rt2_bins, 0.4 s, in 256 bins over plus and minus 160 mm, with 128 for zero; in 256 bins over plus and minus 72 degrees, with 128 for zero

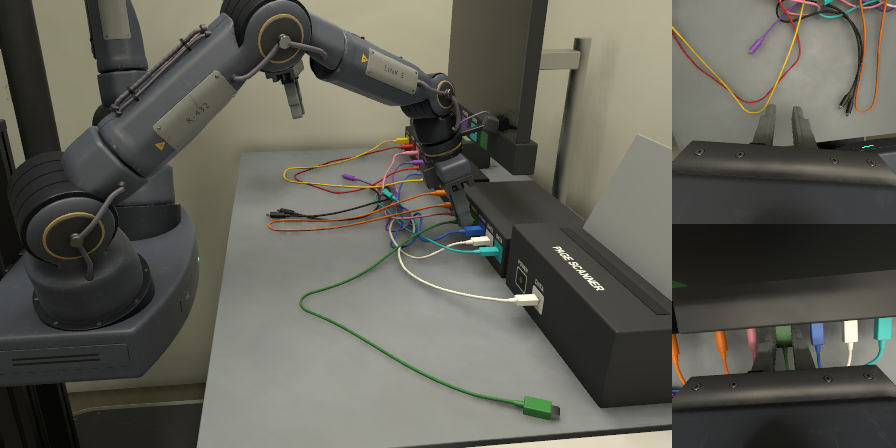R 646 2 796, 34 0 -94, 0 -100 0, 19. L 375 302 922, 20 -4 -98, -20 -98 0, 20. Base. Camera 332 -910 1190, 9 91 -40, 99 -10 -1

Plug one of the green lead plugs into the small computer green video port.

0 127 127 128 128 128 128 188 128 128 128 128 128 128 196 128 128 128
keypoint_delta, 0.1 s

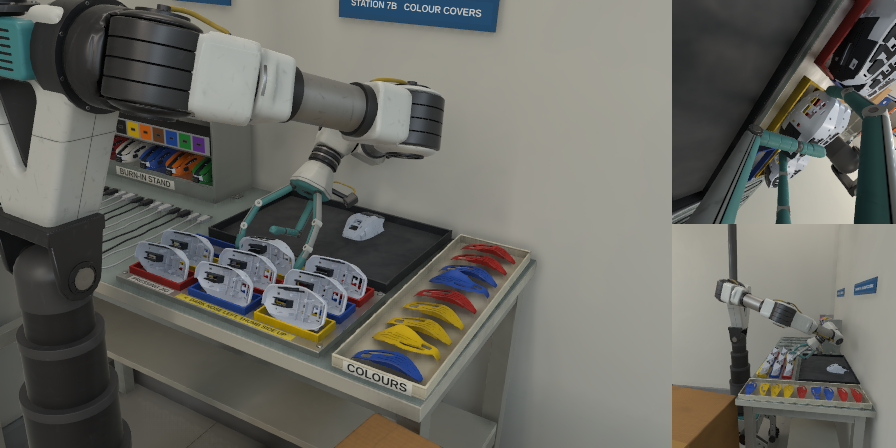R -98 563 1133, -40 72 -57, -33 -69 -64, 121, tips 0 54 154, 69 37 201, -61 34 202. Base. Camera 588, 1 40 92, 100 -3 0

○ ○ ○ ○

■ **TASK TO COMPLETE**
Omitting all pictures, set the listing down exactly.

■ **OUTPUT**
rt2_bins, 0.4 s, in 256 bins over plus and minus 160 mm, with 128 for zero; in 256 bins over plus and minus 72 degrees, with 128 for zero

R 646 2 796, 34 0 -94, 0 -100 0, 19. L 375 302 922, 20 -4 -98, -20 -98 0, 20. Base. Camera 332 -910 1190, 9 91 -40, 99 -10 -1

Plug one of the green lead plugs into the small computer green video port.

0 127 127 128 128 128 128 188 128 128 128 128 128 128 196 128 128 128
keypoint_delta, 0.1 s

R -98 563 1133, -40 72 -57, -33 -69 -64, 121, tips 0 54 154, 69 37 201, -61 34 202. Base. Camera 588, 1 40 92, 100 -3 0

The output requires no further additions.